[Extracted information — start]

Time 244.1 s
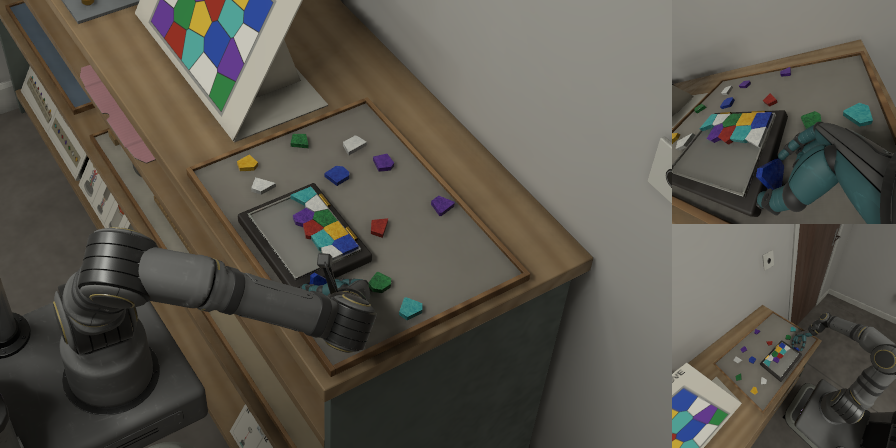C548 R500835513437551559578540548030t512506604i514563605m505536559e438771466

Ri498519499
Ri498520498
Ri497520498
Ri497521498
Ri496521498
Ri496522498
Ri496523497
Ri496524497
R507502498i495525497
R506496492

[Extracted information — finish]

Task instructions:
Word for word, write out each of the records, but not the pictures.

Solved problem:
Time 244.1 s
C548 R500835513437551559578540548030t512506604i514563605m505536559e438771466

Ri498519499
Ri498520498
Ri497520498
Ri497521498
Ri496521498
Ri496522498
Ri496523497
Ri496524497
R507502498i495525497
R506496492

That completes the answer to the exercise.